Algorithmic Deceptions: An LLM-Assisted Analysis of Russian Propaganda Curation on Search Engines
Methods
Quantitative
Social Media
Communication
Mixed Methods
Big Data
Abstract
The influence of Russian propaganda on global public discourse has been a major concern for democratic societies, particularly since the 2016 US Election. The intensity of Kremlin’s digital deception campaigns has amplified following the Russian full-scale invasion of Ukraine (Litvinenko, 2022). Despite a plethora of literature on Russian digital propaganda, we still lack a comprehensive account of how online platforms manage problematic content produced by the Kremlin and how their algorithms shape information environments where users are exposed to propaganda-related topics. To remedy this limitation, our paper uses a novel large language model (LLM)-assisted methodology to process a large multilingual set of data of search engines’ performance in the context of Russian propaganda. Through this analysis, we investigate how search engines’ algorithmic information curation - understood as a process of “organizing, selecting and presenting subsets of a corpus of information” to users (Rader & Gray, 2015) - counter and sometimes facilitate the spread of various dimensions of Russian propaganda, varying from anti-system claims about failing Western democracies to pro-Kremlin advocacy of conservative values.

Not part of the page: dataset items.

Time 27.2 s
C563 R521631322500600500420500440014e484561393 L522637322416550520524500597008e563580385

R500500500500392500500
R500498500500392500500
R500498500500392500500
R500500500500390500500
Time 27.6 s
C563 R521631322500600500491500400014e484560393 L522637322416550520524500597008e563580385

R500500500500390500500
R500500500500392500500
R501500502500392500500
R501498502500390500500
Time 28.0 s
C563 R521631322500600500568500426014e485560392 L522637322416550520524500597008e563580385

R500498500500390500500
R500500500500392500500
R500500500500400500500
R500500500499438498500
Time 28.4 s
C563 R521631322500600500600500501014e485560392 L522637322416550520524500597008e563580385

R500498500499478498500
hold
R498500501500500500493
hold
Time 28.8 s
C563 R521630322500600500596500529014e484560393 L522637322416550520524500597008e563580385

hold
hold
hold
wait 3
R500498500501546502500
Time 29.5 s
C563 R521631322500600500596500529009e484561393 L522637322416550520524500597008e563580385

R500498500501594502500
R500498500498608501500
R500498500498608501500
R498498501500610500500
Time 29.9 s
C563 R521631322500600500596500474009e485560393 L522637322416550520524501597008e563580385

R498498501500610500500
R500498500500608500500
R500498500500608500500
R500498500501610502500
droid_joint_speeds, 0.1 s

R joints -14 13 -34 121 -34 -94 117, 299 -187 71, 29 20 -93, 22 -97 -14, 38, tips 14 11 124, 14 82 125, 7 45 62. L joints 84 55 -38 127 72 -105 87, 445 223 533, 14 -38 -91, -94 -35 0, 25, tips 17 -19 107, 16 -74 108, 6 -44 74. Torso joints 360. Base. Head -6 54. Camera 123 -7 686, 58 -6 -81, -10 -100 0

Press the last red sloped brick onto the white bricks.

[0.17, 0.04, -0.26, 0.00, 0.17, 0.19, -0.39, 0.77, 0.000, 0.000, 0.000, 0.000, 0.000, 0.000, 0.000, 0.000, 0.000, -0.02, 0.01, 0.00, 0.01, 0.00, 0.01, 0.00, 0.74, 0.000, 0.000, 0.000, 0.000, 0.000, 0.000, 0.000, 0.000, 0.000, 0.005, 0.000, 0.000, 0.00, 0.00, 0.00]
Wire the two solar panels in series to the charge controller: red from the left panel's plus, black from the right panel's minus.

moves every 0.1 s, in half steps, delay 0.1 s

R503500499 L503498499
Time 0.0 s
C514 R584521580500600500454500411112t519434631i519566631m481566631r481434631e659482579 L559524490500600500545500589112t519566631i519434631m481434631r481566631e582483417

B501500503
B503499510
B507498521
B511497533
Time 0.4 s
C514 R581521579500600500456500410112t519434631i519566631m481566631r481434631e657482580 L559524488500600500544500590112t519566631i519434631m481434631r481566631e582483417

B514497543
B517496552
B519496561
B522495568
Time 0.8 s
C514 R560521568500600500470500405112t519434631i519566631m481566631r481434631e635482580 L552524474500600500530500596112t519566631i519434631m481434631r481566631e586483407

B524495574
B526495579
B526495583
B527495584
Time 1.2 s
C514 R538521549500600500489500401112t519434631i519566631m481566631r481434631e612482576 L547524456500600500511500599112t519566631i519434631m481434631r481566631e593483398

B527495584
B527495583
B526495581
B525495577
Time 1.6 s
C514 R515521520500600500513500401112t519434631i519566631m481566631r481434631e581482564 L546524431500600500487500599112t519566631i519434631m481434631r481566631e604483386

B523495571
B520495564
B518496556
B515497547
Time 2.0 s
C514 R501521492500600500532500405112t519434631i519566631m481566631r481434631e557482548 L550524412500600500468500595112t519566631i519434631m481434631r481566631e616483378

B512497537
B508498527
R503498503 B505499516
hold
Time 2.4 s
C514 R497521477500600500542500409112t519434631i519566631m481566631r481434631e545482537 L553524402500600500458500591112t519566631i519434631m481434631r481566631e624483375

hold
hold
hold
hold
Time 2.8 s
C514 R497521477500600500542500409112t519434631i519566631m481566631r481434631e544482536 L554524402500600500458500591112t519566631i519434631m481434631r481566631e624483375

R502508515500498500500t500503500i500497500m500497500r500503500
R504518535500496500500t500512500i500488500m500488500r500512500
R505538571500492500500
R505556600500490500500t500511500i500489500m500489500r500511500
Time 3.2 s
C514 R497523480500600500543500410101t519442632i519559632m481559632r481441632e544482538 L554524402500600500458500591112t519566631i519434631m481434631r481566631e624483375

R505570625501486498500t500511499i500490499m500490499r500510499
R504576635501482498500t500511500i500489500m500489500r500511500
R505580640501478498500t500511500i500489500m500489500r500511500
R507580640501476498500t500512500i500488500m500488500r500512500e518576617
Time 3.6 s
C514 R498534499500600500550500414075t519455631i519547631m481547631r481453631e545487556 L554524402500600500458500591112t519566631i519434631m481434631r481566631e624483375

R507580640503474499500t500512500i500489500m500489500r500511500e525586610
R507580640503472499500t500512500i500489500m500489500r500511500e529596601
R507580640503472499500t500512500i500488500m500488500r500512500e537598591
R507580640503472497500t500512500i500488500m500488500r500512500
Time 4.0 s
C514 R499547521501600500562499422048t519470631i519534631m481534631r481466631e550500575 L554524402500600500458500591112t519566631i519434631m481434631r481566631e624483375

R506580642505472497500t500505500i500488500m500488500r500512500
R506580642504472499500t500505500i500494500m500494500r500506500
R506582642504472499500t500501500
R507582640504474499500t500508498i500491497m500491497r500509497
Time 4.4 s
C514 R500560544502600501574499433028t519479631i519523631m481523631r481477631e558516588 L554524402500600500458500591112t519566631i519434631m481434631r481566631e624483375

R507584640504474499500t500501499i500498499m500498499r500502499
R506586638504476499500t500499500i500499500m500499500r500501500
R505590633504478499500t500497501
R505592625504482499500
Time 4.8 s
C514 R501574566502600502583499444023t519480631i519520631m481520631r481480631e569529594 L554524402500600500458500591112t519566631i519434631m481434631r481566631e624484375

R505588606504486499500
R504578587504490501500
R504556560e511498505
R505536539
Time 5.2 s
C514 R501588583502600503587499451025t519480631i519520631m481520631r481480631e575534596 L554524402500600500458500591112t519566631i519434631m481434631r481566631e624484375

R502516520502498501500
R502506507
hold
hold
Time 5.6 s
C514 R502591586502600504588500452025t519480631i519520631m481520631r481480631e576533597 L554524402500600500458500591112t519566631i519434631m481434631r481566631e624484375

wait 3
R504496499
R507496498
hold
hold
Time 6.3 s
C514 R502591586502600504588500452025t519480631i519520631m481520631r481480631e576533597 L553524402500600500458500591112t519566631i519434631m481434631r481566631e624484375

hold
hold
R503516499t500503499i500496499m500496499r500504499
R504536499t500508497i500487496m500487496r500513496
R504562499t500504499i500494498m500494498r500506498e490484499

The data for the study is acquired via a series of agent-based comparative algorithm audits of the world’s most used search engines: Google, Bing, Yandex, and DuckDuckGo. Earlier research (e.g. Toepfl et al., 2023; Kuznetsova et al., 2024) has already been looking at how search engines interact with Russian propaganda, albeit mostly for a small sample of propaganda-related topics and in the Russian domestic information environment. By contrast, we use Google Compute Cloud to simulate user browsing activity in six countries (USA, India, Qatar, Brazil, Poland, Germany), which are to various degrees targeted by the Russian propaganda campaigns and use a structured corpus of propaganda statements based on dimensionality analysis translated into nine languages (English, Spanish, Portuguese, German, Hindi, Polish, Arabic, Russian, and Ukrainian). Altogether, our dataset consists of search outputs to 144 queries and we use it to investigate what sources different search engines return in response to queries, whether these sources support or debunk common propaganda narratives, and how the outputs vary depending on the location and the language of the query.
Our collected dataset contains more than 30,000 unique search results coming from 7,200 unique domains. Because of the dataset’s size, it is challenging to process it using traditional qualitative approaches, so instead, we conduct LLM-based labeling of sources as well as content associated with these sources. Our preliminary observations highlight the profound impact of queries’ language on search engines’ outputs, which has major implications for the algorithmic information curation and the selection of outputs resulting from it. Particularly, we notice a concerning amount of Russian state-controlled sources retrieved by search engines, which varies across individual search engines. This finding is troubling due to search algorithms potentially facilitating the spread of Russian propaganda and doing it in a differentiated manner (thus complicating its detection) and points to the importance of a comprehensive understanding of information environments surrounding critical political topics and the role of algorithmic systems in shaping these environments.